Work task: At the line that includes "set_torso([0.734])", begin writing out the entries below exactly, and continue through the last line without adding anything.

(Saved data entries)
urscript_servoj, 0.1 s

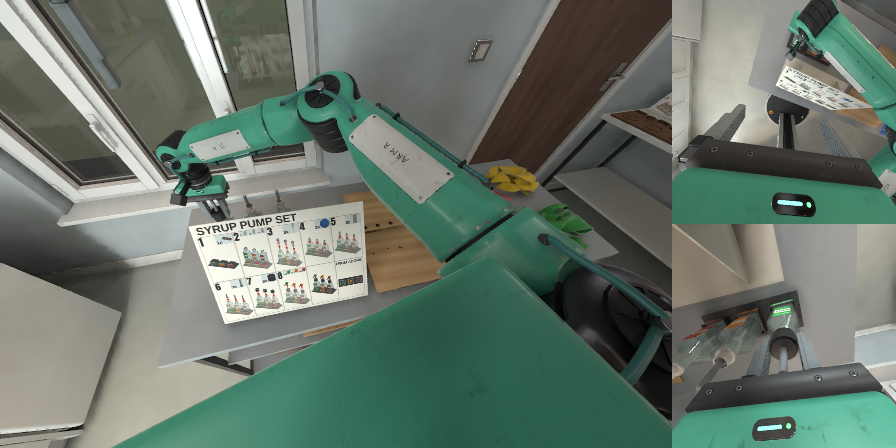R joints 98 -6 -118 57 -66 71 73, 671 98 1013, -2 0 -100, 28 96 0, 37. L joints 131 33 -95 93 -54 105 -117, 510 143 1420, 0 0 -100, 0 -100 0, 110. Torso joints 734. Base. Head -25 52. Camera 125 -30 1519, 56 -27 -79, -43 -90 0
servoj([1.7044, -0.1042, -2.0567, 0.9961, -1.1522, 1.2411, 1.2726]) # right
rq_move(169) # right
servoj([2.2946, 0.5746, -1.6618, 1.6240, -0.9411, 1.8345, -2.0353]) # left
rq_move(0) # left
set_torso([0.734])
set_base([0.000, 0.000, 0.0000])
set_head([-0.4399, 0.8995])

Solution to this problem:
set_torso([0.734])
set_base([0.000, 0.000, 0.0000])
set_head([-0.4399, 0.8995])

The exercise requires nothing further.